Sym Piracha

Docs as code: automating the generation process

I started my career working on documentation, or DocsOps as it’s often called in the industry.

In many SaaS companies, documentation is often overlooked. Yet it’s critical to the developer experience (DX). Strong documentation helps users treat your product as a reliable abstraction layer and confidently build logic on top of it.

There are different types of documentation, each fulfilling a distinct purpose. At the foundation, however, is reference documentation. This layer covers the raw building blocks of your software, low-level API calls, method signatures, configuration parameters, and similar elements.

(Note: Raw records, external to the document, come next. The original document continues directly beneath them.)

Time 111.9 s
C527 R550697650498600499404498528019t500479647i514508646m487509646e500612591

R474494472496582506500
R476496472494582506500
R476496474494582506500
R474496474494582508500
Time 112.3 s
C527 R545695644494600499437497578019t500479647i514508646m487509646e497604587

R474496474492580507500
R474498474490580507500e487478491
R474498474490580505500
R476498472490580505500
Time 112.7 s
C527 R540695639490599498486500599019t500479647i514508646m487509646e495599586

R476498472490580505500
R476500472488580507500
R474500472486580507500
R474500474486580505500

This post explores how reference documentation can be generated automatically and integrated into development workflows. The goal is to reduce manual intervention and ensure docs remain consistent and in sync with the codebase. I’ll focus on two common cases:

  1. API documentation — for example, REST APIs
  2. Library/SDK documentation — for example, JavaScript front-end libraries (though the same principles apply to any runtime or client library)

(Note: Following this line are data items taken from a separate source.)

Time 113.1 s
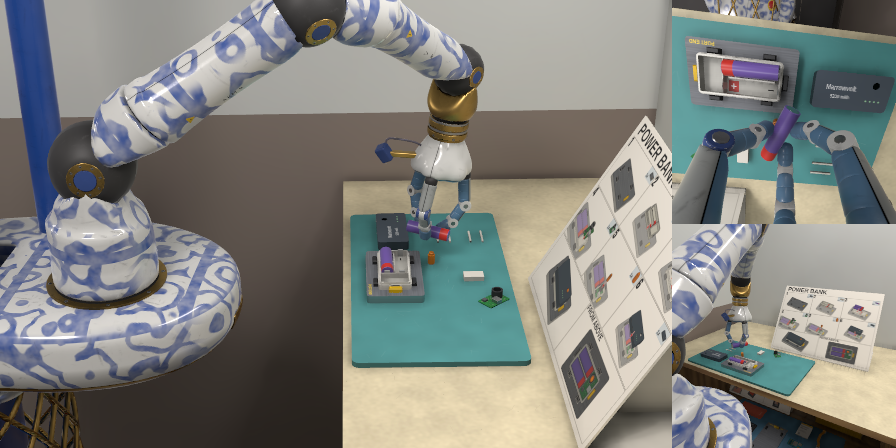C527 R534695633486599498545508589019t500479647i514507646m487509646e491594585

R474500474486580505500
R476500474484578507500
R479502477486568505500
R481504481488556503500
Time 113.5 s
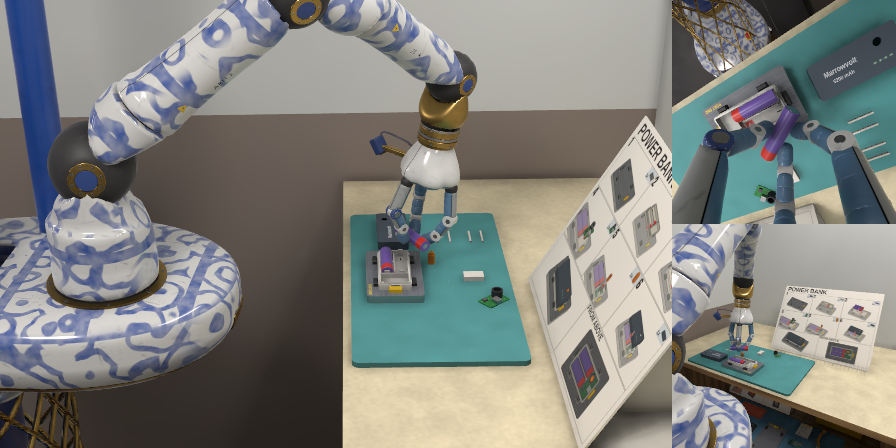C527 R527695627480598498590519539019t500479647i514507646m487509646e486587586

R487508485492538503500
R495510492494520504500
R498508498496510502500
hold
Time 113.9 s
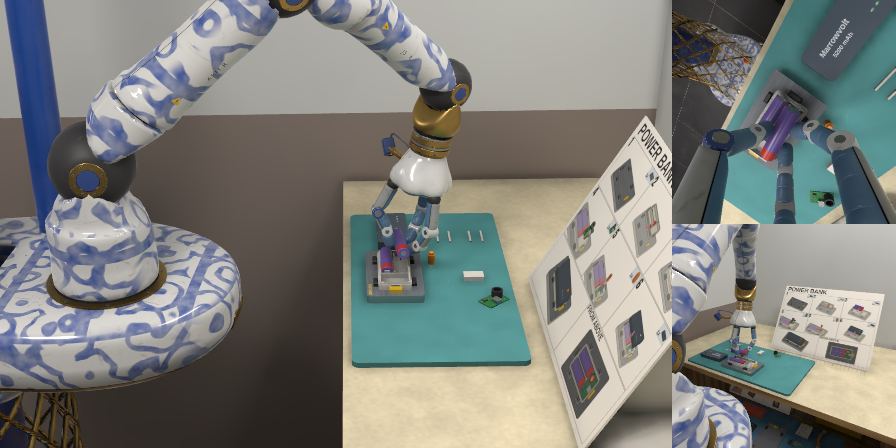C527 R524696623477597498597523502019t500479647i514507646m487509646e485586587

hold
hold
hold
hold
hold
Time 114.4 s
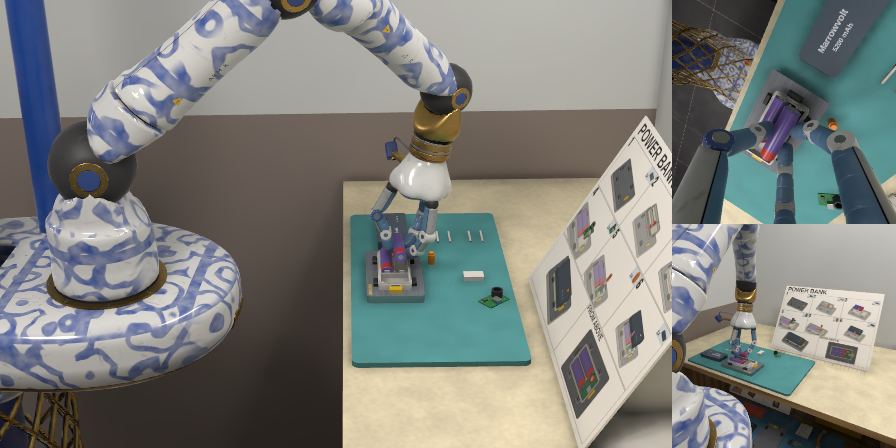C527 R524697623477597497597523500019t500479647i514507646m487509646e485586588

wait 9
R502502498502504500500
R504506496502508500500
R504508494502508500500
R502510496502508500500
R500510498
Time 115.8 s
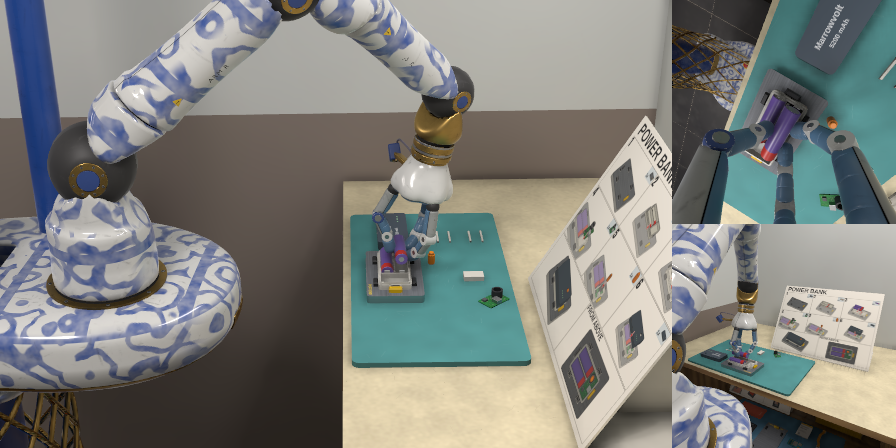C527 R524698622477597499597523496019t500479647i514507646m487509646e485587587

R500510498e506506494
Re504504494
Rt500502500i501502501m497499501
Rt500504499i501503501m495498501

The broader objective is to treat docs as a first-class part of the product pipeline: automated, consistent, and always up to date.

Note: This approach is intended for larger teams and mature products where documentation is critical to the developer experience. For small projects or internal tools, a lightweight manual process is usually enough. But once your software becomes a platform for others to build on, treating documentation as code and automating its generation pays off quickly.

1. Annotate the code

The first step is to annotate your codebase with clear, written comments on all public interfaces. This includes detailed descriptions of input parameters, return values, and possible error conditions. You can also use tags such as @deprecated, @since, or @experimental to mark elements and communicate lifecycle status and stability.

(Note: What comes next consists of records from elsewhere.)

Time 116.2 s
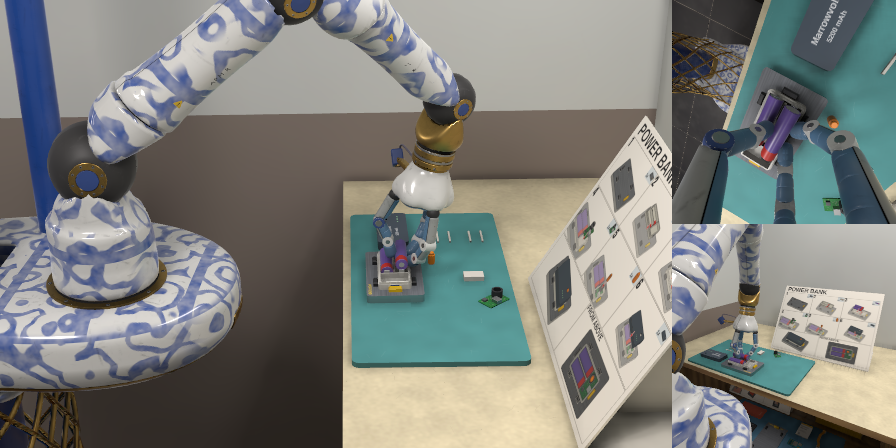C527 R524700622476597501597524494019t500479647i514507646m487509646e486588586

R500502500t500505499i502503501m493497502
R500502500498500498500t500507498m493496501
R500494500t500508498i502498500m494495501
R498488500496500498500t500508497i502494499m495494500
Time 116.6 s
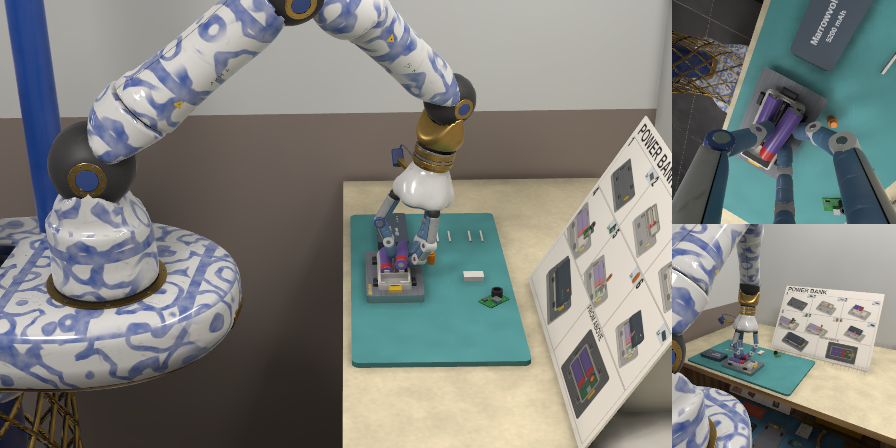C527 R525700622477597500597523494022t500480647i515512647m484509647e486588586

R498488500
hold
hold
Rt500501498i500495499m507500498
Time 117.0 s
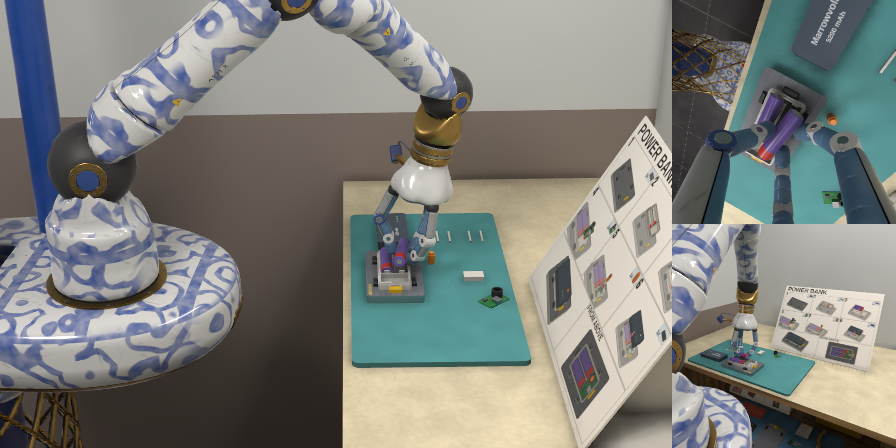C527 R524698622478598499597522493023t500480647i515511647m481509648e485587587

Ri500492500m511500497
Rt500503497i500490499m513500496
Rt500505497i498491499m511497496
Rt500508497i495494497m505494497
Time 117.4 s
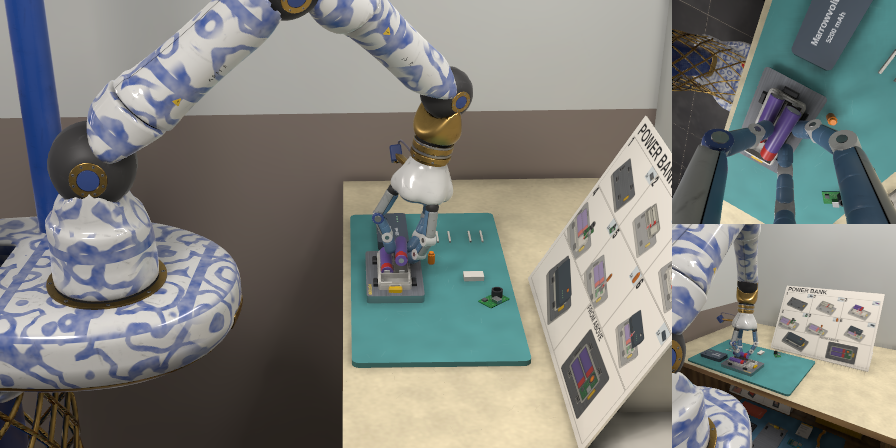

In addition to annotations, it’s useful to implement lint rules and automated CI checks that prevent undocumented public APIs from being merged into the codebase. This ensures that documentation quality is enforced the same way as tests or style rules.

Lowering the burden matters. Engineers will resist if annotation feels heavy. Lightweight conventions (like short JSDoc comments, decorators, or Swagger annotations) plus CI hints that show “what’s missing” keep compliance realistic. The goal is to make documentation part of the normal development rhythm, not an afterthought or a chore.

API documentation

For REST services, the recommended approach is to annotate the code following the OpenAPI specification. It provides a standard way to describe endpoints, parameters, request/response schemas, and error codes. OpenAPI is widely supported by tooling that can generate interactive documentation, client SDKs, and server stubs.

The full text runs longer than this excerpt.